A few years ago, Christopher Chabris and Daniel Simons published a book called THE INVISIBLE GORILLA. It is a fascinating look about how intense focusing can make people blind to the obvious. They actually made a brief film that made the point brilliantly. The movie short had two teams passing basketballs back and forth. One team had white shirts on while the other wore black. Viewers were asked to count the number of passes by the white shirted players but to ignore the black. Doing the task was completely absorbing. After a few minutes, a lady wearing a gorilla suit appeared, crossed the basketball court, beat her chest like a good gorilla, and then exited. Thousand of people have seen the video but usually more than half do not notice the “gorilla”. The task of counting the passes and ignoring the black shirted players absorbs all of the attention and blinds them to the intrusive stimulus. The Nobel Prize winning Behavioral Economist Daniel Kahneman writes that the gorilla study illustrates that “we can be blind to the obvious and we are also blind to our blindness”.

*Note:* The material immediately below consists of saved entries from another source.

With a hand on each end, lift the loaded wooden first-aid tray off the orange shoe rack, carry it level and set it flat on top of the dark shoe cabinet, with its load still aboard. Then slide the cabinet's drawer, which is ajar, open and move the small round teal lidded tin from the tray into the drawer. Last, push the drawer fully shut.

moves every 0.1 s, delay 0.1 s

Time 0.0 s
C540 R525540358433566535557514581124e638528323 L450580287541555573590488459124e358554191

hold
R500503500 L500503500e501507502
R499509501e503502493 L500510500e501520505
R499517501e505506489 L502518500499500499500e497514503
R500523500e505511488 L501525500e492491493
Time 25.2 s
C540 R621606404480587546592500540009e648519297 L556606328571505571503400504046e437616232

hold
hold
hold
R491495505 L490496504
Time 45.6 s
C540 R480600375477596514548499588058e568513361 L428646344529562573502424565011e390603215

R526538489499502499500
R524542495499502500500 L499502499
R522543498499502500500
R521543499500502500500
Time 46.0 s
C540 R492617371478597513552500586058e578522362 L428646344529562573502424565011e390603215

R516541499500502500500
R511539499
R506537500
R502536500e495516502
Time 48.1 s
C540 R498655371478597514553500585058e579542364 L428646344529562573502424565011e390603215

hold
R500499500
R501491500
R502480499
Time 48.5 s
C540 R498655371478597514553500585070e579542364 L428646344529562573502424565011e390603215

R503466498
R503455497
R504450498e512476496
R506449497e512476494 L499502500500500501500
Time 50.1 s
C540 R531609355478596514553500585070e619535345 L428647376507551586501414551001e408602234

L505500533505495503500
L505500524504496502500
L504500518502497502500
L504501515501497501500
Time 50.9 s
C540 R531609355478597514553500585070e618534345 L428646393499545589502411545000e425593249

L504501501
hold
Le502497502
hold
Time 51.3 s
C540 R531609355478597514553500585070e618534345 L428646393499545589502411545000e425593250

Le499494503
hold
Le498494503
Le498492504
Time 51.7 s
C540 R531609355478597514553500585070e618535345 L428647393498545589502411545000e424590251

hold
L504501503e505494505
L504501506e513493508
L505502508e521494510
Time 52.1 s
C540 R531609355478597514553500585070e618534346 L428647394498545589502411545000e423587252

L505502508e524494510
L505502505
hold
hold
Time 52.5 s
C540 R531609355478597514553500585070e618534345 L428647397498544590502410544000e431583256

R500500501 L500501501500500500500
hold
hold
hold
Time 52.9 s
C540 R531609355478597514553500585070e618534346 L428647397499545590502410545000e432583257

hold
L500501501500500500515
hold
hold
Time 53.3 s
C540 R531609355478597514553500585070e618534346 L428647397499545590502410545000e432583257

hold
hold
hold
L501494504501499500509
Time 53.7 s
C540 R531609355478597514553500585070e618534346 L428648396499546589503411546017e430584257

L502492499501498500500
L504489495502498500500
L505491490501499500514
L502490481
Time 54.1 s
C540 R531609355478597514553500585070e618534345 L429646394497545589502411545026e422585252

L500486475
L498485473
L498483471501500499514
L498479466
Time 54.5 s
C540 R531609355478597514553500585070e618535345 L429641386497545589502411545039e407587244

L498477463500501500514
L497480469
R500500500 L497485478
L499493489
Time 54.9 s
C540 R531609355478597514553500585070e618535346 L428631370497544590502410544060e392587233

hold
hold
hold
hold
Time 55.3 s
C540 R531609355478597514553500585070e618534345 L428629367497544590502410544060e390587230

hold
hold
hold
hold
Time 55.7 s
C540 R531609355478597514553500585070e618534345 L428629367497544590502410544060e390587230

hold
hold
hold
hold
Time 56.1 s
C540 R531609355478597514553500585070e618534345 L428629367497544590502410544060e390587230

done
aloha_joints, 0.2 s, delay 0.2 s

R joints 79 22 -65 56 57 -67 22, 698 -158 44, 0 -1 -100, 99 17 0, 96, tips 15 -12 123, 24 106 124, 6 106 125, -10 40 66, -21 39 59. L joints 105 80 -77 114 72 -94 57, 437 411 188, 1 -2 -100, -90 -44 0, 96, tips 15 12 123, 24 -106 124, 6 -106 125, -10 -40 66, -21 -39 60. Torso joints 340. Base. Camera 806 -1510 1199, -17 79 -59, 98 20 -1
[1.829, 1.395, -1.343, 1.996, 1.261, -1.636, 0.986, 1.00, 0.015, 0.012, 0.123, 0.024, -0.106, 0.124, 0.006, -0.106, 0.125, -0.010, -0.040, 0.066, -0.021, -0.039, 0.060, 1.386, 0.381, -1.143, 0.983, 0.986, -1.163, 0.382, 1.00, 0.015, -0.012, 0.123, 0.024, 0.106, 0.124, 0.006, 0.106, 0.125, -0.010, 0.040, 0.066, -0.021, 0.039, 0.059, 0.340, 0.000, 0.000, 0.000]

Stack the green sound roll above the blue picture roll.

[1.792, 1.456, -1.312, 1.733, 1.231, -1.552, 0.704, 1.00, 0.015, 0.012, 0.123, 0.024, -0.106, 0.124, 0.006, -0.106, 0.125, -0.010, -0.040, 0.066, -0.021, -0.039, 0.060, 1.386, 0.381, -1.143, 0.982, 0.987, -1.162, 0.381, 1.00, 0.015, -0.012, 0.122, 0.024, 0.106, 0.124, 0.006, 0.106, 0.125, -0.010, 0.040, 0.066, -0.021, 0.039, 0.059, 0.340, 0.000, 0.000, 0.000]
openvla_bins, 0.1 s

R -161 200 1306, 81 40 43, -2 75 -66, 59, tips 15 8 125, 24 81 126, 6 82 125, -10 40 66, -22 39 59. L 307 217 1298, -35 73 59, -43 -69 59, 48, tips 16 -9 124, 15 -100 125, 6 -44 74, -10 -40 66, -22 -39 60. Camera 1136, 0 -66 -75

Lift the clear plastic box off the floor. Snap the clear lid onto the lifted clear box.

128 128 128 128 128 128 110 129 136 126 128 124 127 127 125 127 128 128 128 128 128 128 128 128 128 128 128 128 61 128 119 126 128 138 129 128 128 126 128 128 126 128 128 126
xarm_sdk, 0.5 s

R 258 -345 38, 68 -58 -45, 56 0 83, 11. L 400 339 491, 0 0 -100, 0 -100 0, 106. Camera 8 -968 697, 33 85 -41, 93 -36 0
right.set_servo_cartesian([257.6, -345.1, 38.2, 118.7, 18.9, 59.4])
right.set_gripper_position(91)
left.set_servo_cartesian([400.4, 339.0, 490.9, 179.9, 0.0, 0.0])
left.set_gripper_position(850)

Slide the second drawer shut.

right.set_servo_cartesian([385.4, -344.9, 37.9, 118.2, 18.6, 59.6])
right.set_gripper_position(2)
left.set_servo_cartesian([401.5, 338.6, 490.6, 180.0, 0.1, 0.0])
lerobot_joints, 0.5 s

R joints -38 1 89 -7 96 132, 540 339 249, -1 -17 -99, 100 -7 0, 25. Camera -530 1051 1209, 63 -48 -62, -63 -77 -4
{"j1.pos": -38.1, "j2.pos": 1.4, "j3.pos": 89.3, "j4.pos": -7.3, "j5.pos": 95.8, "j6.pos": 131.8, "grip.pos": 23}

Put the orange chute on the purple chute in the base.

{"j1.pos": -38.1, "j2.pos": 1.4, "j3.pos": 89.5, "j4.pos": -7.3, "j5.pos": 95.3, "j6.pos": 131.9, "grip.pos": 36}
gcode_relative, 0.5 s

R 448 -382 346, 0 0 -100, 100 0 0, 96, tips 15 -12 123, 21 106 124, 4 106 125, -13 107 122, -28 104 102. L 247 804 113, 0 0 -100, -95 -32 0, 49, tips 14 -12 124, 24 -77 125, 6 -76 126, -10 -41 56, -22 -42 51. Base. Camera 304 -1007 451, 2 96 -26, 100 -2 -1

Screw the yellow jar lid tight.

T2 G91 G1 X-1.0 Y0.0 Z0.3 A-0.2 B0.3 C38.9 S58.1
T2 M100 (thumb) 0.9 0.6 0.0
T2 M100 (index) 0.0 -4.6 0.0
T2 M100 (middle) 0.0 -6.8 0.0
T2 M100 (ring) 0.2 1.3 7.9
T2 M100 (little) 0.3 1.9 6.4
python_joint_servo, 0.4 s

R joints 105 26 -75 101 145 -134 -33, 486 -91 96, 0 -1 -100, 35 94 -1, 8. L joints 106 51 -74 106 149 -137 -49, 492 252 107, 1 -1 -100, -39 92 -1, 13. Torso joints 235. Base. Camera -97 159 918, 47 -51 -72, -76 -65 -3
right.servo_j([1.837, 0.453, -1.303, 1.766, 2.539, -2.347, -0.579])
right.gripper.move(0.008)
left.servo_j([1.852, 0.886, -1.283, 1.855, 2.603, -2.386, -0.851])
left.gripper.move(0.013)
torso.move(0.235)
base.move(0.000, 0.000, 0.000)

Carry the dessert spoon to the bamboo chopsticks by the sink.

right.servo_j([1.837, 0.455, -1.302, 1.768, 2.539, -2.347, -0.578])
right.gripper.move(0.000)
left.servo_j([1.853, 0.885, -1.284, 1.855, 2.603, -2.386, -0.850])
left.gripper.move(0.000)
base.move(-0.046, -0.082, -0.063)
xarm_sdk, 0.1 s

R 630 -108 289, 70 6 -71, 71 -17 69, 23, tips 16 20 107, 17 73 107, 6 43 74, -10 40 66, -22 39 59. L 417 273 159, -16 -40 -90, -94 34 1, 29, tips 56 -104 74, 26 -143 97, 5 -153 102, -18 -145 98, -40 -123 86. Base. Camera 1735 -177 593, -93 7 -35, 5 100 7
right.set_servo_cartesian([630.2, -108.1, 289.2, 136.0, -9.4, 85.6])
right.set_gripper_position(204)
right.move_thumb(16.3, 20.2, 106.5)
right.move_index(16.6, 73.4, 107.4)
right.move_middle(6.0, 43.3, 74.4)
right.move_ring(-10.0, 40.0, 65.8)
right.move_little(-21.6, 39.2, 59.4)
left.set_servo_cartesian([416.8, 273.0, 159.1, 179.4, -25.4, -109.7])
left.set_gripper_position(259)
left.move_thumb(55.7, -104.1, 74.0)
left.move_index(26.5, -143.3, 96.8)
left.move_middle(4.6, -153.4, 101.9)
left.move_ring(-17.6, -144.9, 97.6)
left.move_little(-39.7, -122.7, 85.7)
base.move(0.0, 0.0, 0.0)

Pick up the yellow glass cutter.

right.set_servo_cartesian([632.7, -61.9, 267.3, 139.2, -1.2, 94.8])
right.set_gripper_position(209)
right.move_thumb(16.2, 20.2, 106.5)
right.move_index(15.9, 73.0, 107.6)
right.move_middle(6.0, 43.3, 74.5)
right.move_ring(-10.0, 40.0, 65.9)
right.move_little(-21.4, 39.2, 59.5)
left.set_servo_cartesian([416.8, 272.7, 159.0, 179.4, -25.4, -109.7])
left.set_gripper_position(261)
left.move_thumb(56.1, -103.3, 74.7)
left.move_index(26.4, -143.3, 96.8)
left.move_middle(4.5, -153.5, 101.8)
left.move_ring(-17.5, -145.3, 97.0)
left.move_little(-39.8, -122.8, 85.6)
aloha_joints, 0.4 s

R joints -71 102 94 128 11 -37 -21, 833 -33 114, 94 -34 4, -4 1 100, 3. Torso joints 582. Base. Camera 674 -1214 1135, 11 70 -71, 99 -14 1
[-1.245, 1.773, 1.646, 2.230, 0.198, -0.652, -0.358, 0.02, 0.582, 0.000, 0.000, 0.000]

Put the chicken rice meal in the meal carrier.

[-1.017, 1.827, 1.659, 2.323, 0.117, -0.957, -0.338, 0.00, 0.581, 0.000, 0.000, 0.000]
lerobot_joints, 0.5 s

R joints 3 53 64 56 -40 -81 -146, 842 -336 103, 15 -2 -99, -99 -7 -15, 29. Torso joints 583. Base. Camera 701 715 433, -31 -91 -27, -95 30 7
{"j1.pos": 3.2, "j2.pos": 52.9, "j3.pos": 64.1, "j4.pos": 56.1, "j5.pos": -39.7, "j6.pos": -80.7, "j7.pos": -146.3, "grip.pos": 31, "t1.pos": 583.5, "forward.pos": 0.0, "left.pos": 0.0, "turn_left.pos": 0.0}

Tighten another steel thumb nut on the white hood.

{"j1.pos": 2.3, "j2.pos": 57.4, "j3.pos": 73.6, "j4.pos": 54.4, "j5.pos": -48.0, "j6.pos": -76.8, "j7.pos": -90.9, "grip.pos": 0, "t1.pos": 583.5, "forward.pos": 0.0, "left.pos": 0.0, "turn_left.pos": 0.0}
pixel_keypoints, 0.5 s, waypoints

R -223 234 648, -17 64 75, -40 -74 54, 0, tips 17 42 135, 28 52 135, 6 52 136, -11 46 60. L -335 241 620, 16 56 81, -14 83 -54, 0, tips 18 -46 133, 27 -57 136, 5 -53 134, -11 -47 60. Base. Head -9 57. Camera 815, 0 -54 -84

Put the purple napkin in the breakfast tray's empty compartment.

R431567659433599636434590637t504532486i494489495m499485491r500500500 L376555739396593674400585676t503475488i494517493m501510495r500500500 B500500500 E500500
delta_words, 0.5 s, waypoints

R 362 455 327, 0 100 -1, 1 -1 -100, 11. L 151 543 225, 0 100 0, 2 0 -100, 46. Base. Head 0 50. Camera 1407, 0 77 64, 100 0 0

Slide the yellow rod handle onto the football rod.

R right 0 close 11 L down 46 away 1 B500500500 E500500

The gorilla study to me is a very nice analogy for what is happening with commercial avoidance. The gorilla is crossing your screen daily and getting bigger and staying longer. But, media and marketing professionals are often so intent on the task in front of them that they are simply not seeing it. And, some, as Kahneman puts it, are actually “blind to our blindness.”
Television’s effectiveness as an advertising medium will not die overnight. But it is losing ground each month and too many are not preparing for the future by hedging their bets and testing alternatives. The gorilla is now 800 pounds. In three more years, he well may be a 1200-pound specimen. Regardless of how busy you are—admit to the problem and start looking at new platforms NOW.